Provérbios Provados noutras casas:

sexta-feira, 24 de novembro de 2017

Provérbio provado nada emocionado

A Felismina criou-se como pôde. Cedo orfã de mãe, era com o pai militar que partilhava os seus dias. O irmão, mais velho dez anos, partira no dia em que a mãe partira, tinha Felismina oito anos. Nunca soube nada dele, a não ser que se chamava José Falcão como o pai, cheirava a tabaco que tresandava e emigrou para França. Vou à procura de uma vida melhor, disse-lhe após o funeral, acontecimento que Felismina aguentou estoicamente sem verter uma lágrima para não decepcionar o pai. Levou dois fatos de Domingo, a Bíblia que era da mãe e um volume de Português Suave sem filtro. Levou também os últimos sorrisos que houve lá por casa.
O José Falcão pai era sisudo e mal humorado. Felismina nunca soube exactamente o que ele fazia: quando tinha de preencher algum formulário com a profissão do pai escrevia simplesmente militar, e se lho perguntavam dizia simplesmente militar, encolhendo os ombros quando indagavam da patente. Ora, alguma coisa há-de ser, capitão, alferes ou soldado raso, minha querida!, disse-lhe uma vez a Dona Maria dos Anjos, a única vizinha que às vezes vinha saber se ela precisava de alguma coisa. A Dona Maria dos Anjos não fazia perguntas: tinha o irritante hábito de lançar exclamações para o ar e ficar à espera de uma reacção. Com a Felismina não tinha sorte nenhuma, ela era tímida e pouco conversadora e despachada só nas lides caseiras, que desempenhava de uma penada para depois ter tempo para mergulhar na leitura.

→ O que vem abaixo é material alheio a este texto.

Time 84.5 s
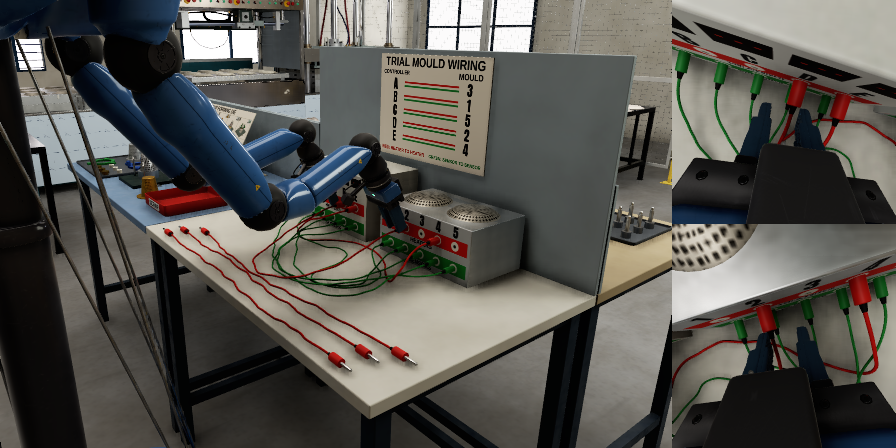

Lá em casa não podia haver barulho, o pai não gostava de música e raramente ligava a televisão, limitando-se a ficar sentado num cadeirão a seguir ao jantar, olhando o vazio com uma expressão feroz, até que as pálpebras se semicerravam e se ia deitar sem nunca despir a farda. Era então que Felismina se dedicava a ler, esperando que o pai não acordasse para a obrigar a apagar a luz, às vezes nas passagens mais emocionantes. Eram as colegas que lhe forneciam os livros, já que a Dona Maria dos Anjos só coleccionava o que dissesse respeito a Fátima e aos três pastorinhos. Como tinha de ir direitinha para casa após a escola, era esse todo o convívio que tinha: vê lá que livro trazes amanhã para me emprestar! Devolvia-os rapidamente e tão estimados como lhe vinham parar às mãos. Mas de histórias de amor não gostava, achava tudo muito rebuscado e era-lhe difícil crer em tantas emoções de gente que não se sabia controlar em ambientes invulgarmente perfumados. Para ela, romance era um livro com mais de duzentas páginas.

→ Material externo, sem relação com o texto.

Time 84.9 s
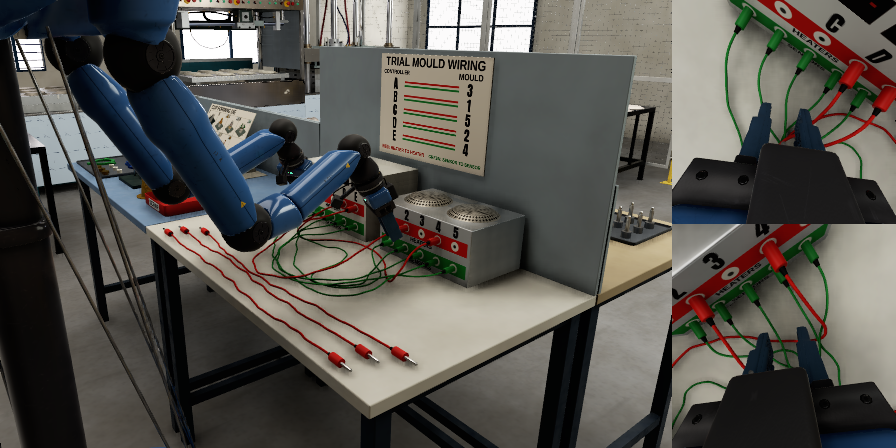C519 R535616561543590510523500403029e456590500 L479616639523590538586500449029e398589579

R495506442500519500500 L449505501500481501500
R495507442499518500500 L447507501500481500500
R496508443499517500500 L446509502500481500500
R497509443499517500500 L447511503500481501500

Quando tinha vinte anos e conheceu o Carlos, vinte anos mais velho, aceitou sem expressão o anel e a benção do pai, que nesse dia teve um esgar semelhante a um sorriso e até deixou a Dona Maria dos Anjos trazer um chá e uns bolinhos enquanto exclamava muito afogueada vamos ter casamento!
A Felismina disse aceito sem pestanejar no altar, mas nunca devolveu a Carlos uma frase mais ternurenta ou uma carícia fora das quatro paredes do leito.
Um dia bateram-lhe à porta. Pensou que o marido se tinha esquecido das chaves. Foi abrir e mal reconheceu a figura. Sou o José Falcão, o teu irmão. Sentiu um cheiro familiar e, enxugando uma lágrima, foi buscar-lhe um cinzeiro e dispôs-se então a conversar.